E.                 ÇIPLAK UYARI



Kitaplarında mezheplerin oluşturduğu İslam’ın, Kuran'ın dini­nin önünde oluşturduğu engeli gören Yaşar Nuri Öztürk "Çıplak Uyarı" kitabında devşirme dinin kaosu başlığıyla somut örnekler vererek mezheplerin oluşturduğu felaketi şöyle anlatır:

 "Sıkıntı, Al­lah'ın dini ile Allah'a fatura edilen devşirme dinin karıştırılmasın­dan kaynaklanıyor.

 Allah'ın dini bizzat Allah tarafından İslam diye adlandırılan ve apaçık, kuşkusuz, detaylı bir kitapla insanlığa öğre­tilen dindir. Kaynağı Kuran, tebliğcisi Hz. Muhammed'dir bu di­nin. Kuran'daki İslam’dır bu.

Devşirme dine gelince onun kaynağı tek olmadığı gibi kitabı ve tebliğcisi de tek değildir. O, Kuran'daki İslam’ın tevhidine karşı bir şirket dinidir. Kitabı birkaç tane, önde­ri birkaç tane, hatta ümmeti birkaç tanedir. Bir tür anonim şirket gibidir.

Bunun içindir ki devşirme dinde birlik ve ahenk yerine tef­rika ve kaos vardır.

Devşirme dinin tüm rahatsızlığı, ondaki hüküm kaynağının tek olmayışıdır.

Devşirme dinde tam bir otorite boşlu­ğu vardır. Ona göre, buna göre, falancanın kavlince, filancanın ri­vayeti mucibince, üstadın beyanına göre, hazretimizin fermanı ge­reğince v.s. devşirme dini bir yamalı bohça haline getirmiştir.

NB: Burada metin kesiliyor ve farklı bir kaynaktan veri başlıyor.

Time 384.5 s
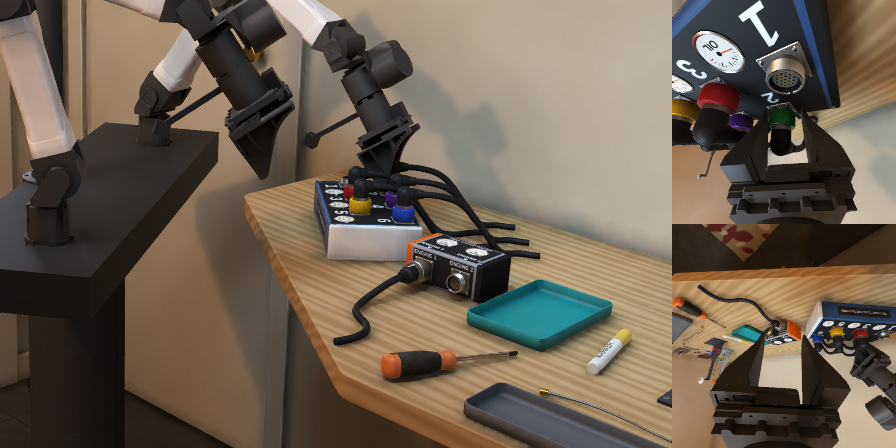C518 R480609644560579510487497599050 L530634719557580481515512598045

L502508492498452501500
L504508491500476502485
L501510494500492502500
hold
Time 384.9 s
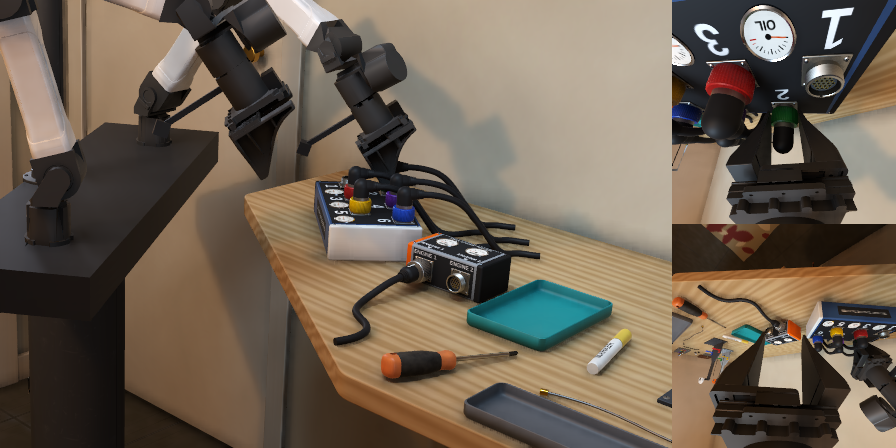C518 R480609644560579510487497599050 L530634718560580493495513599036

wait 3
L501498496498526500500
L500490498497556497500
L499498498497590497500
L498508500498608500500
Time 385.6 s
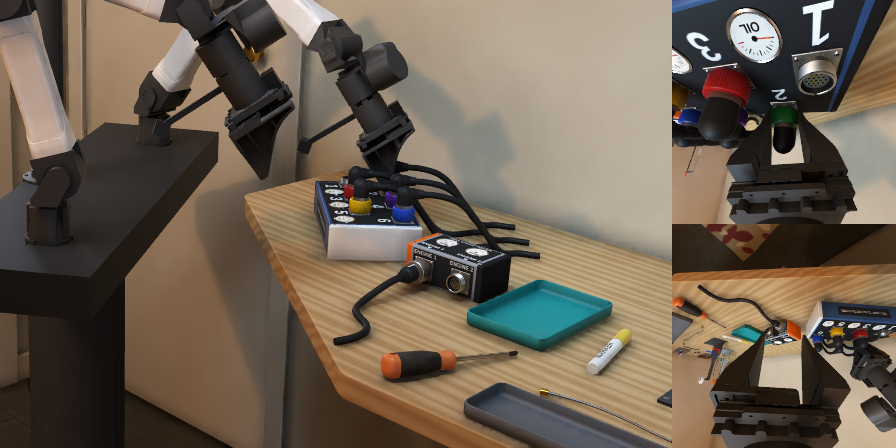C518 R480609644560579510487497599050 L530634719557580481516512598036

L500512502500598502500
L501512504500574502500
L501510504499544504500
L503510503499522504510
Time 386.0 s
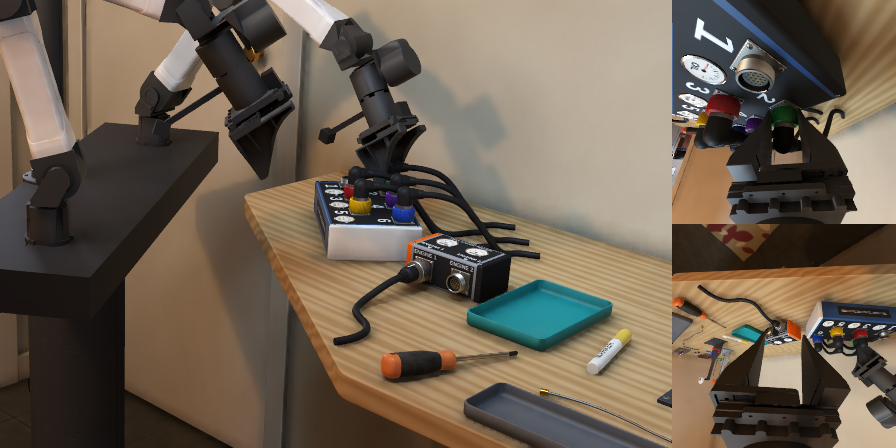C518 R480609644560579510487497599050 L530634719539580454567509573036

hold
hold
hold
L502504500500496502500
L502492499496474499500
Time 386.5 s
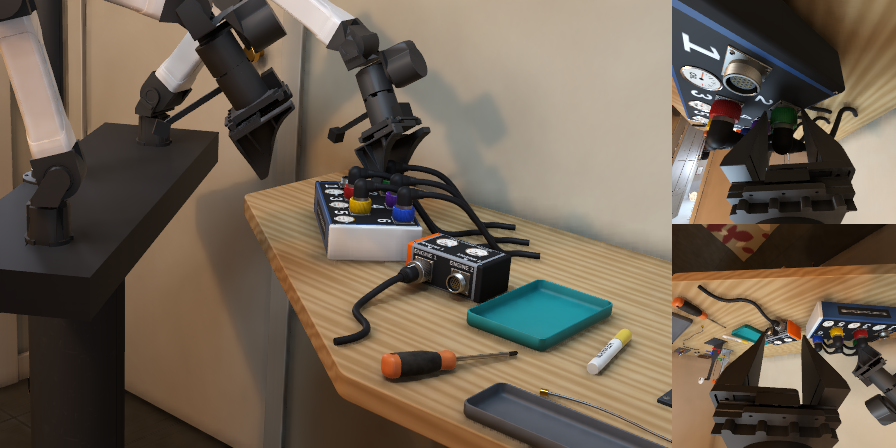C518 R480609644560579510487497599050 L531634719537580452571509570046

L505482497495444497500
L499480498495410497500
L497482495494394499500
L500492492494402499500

Al­lah'ın dinindeki: Hüküm Allah'ındır. Allah'ın indirdiği ile hükmetmeyenler zalimlerin ta kendileridir. (5-Maide Suresi-44,45, 47,50) ilkesi saf dışı edildiği için bu şirket dinin ortaya koyduğu tab­loda hakim özellik didişme ve bozgundur.

Bu bozgunda hüküm yet­kisinin mezhepler, hizipler, gruplar, partiler, tarikatlar ve daha bil­mem neler tufanında kime veya kimlere ciro edildiği belli değildir. Bunun içindir ki bu tufanda aynı din kimliğini taşıyanların aynı ni­yetle icra ettikleri aynı fiil, şirketin bir elemanına göre sevap olur­ken, bir başka elemanına göre büyük günah olabilmektedir.

 İki va­tandaşımız, bir gazetede din adına verilmiş bazı fetvaların kupürle­rini de ekledikleri mektuplarında, bu fetvaları değerlendirdikten sonra soruyorlar.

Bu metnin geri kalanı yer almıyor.